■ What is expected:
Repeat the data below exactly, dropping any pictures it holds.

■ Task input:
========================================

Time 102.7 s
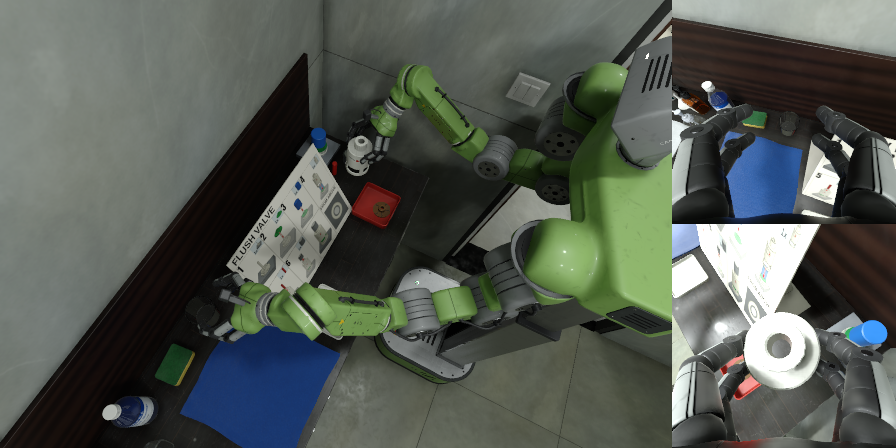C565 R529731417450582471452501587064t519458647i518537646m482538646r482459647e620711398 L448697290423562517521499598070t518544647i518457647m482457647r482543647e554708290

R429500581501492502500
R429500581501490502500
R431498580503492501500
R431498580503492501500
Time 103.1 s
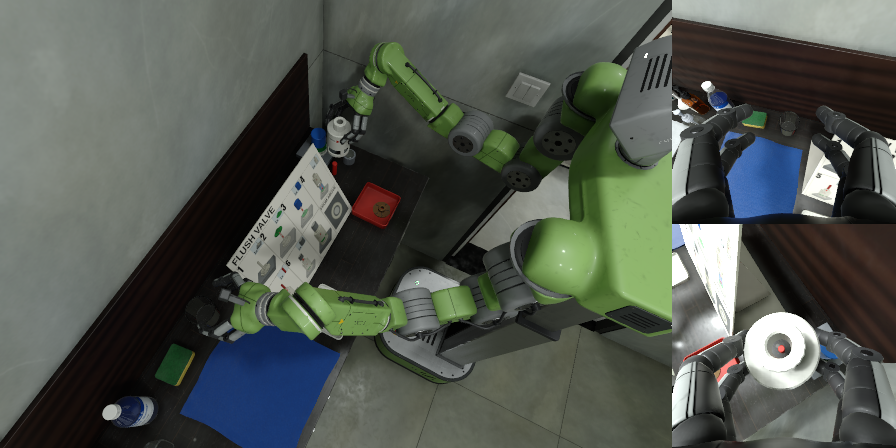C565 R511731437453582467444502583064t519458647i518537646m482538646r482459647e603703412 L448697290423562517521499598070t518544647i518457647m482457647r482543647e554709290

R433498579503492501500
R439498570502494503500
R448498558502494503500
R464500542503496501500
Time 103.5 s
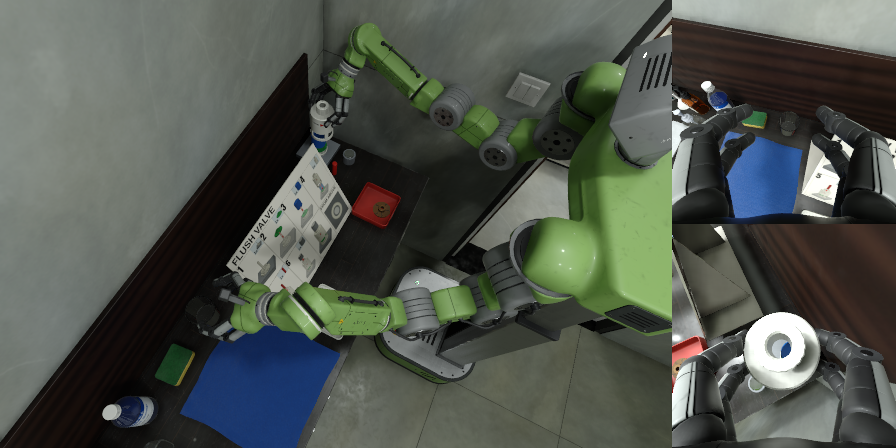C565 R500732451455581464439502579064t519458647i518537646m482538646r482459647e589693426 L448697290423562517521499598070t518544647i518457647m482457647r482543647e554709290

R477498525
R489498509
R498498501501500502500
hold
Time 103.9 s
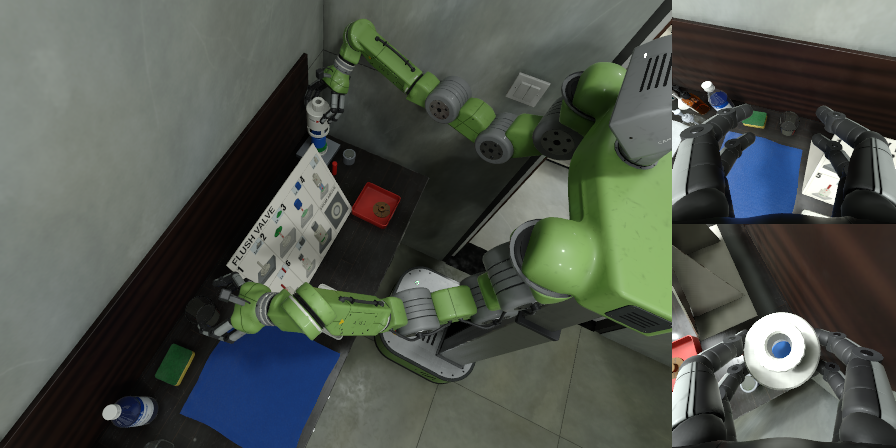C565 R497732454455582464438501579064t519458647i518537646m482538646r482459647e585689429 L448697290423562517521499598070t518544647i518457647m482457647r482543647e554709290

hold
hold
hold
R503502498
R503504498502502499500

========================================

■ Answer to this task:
Time 102.7 s
C565 R529731417450582471452501587064t519458647i518537646m482538646r482459647e620711398 L448697290423562517521499598070t518544647i518457647m482457647r482543647e554708290

R429500581501492502500
R429500581501490502500
R431498580503492501500
R431498580503492501500
Time 103.1 s
C565 R511731437453582467444502583064t519458647i518537646m482538646r482459647e603703412 L448697290423562517521499598070t518544647i518457647m482457647r482543647e554709290

R433498579503492501500
R439498570502494503500
R448498558502494503500
R464500542503496501500
Time 103.5 s
C565 R500732451455581464439502579064t519458647i518537646m482538646r482459647e589693426 L448697290423562517521499598070t518544647i518457647m482457647r482543647e554709290

R477498525
R489498509
R498498501501500502500
hold
Time 103.9 s
C565 R497732454455582464438501579064t519458647i518537646m482538646r482459647e585689429 L448697290423562517521499598070t518544647i518457647m482457647r482543647e554709290

hold
hold
hold
R503502498
R503504498502502499500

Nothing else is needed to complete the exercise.